I think each of us are at a different place on the contiuum of gender. We handle it as individuals, each in our own way.

I wish the best for you on your personal journey.

Carlene

CarlaWestin
11-05-2013, 08:14 AM
Just a side note about corporations. Large corporations, such as the one I work for, love to wave that we're gender friendly flag for political correctness perception PR. Be very careful as many are at-will employers. They can end their employment relationship at any time without having to give a reason. Also, there's a sneaky little form being circulated about declaration of disability. If you sign it, the employer has the right to terminate rather than provide ADA requirements. Check with legal counsel if you are truly planning to transition at work. Also, the ACLU has valuable information. All of this post is absolutely true so be very careful.

mary something
11-05-2013, 09:51 AM
You've got a lot going on! Maybe it would be best to focus on trying to get the divorce and the lawyer bills over before the coming out?

Kimberly Kael
11-05-2013, 09:57 AM
There should be no pressure to come out at work that doesn't come from you. If you don't feel the need? Then don't. You would be shocked at how unobservant other people can be, so despite changes in your body over the last year they'll still see the person they expect to see. When I finally came out at work the fellow in the office next to mine asked if I was going to start carrying a purse. I had to laugh, because I had already been carrying one to work for a year at that point! If anyone is going to notice your feminine aspect, it will generally be people you meet for the first time.

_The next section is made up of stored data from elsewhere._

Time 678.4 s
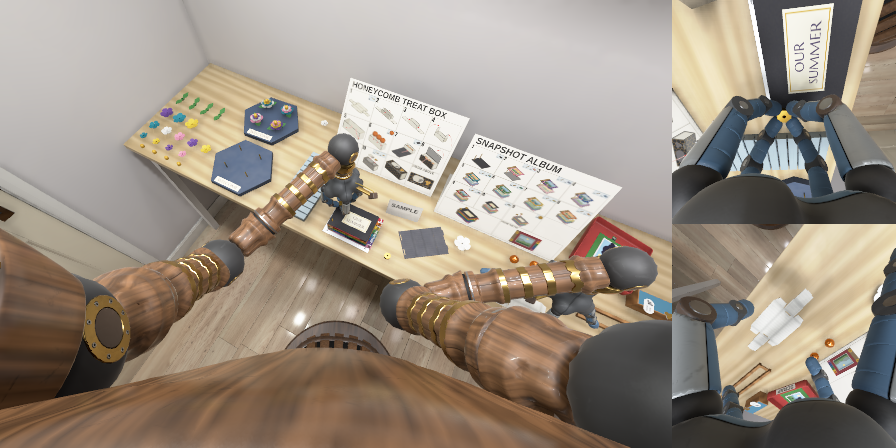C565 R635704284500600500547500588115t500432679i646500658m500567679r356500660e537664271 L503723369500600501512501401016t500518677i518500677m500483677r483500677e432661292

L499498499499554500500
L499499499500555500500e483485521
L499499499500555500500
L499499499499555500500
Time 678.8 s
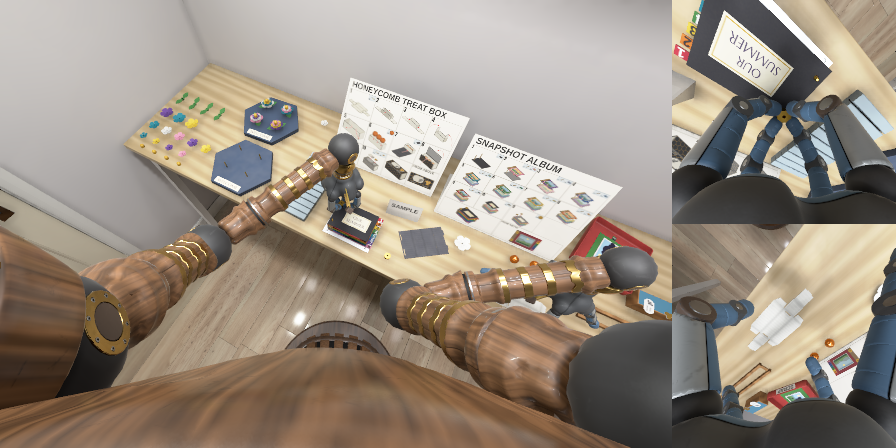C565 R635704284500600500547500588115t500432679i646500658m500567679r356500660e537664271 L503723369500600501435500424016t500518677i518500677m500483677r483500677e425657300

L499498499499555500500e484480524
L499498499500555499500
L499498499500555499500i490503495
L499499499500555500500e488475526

The reason I came out, ultimately, is because I wanted a change in the behavior of those around me. I wanted them to acknowledge my gender with a change in pronouns and name, and the whole trans backstory is necessary to help them understand why. That's it.

Nigella
11-05-2013, 10:04 AM
Unfortunately, if you intend to continue working with your present company, there will be a time when you have to come out. Its not just the subtle changes to your skin, body shape and slow breast growth, there is the more obvious changes, like using the female facilities in your work place, the chance of being seen outside of work by your co-workers, to name but a few.

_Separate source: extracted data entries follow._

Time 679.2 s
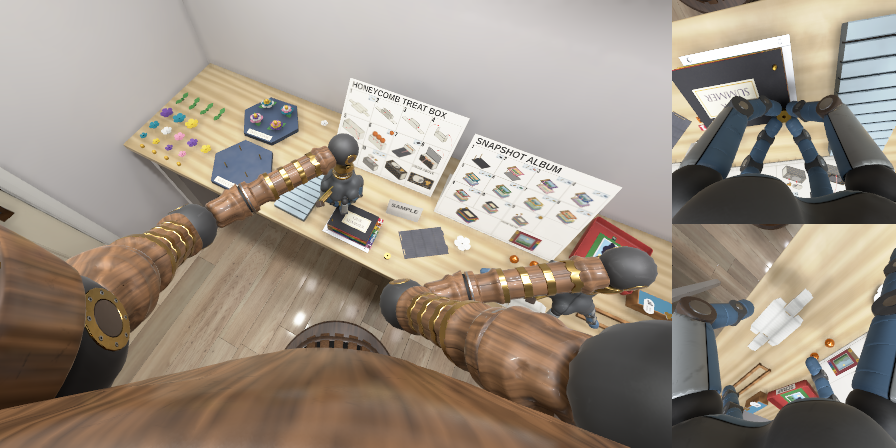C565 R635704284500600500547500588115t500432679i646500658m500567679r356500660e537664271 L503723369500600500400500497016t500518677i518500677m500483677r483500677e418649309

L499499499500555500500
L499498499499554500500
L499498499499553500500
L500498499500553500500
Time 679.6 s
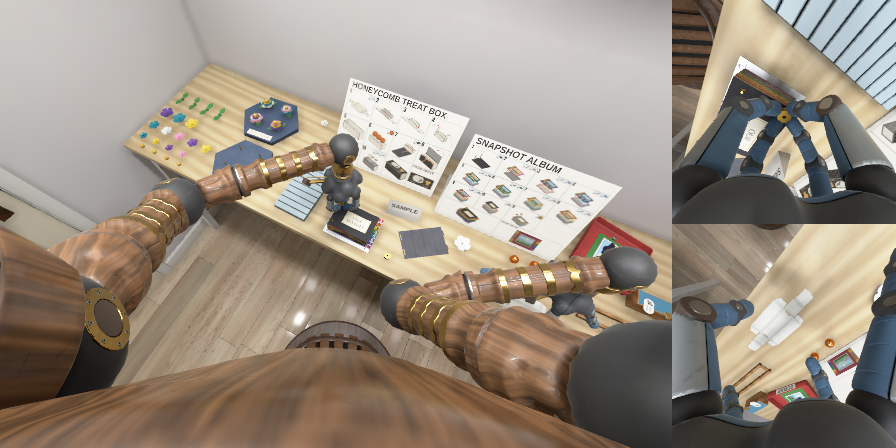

Unless you have a complete change of scenery, go to a place where you are not known, the inevitable is that you will come out, but make it on your terms, it is better IMHO for you to set the pace and tone than let your co-workers do it for you.

morgan pure
11-08-2013, 07:32 PM
Wow, wow, wow, I have yet to read any of the replies---Cheyenne, you have my exact situation. I don't know if I am coming or going, and have little support. I love you I love you. I know what you are going through. You can only do what you can do. You have to make your life work the best way you can for you and not let dogma interfere. Now let's see what everyone else thinks. Love you--thank you for existing.

Kathryn Martin
11-08-2013, 08:03 PM
Why would even contemplate putting yourself through that wringer. If you are happy working as a male and dressing after work as a female, the consequences of transitioning would not improve your life. Think about it for a moment, you asked the question "why do we have to come out". You don't have to to do anything. Just keep on keeping on.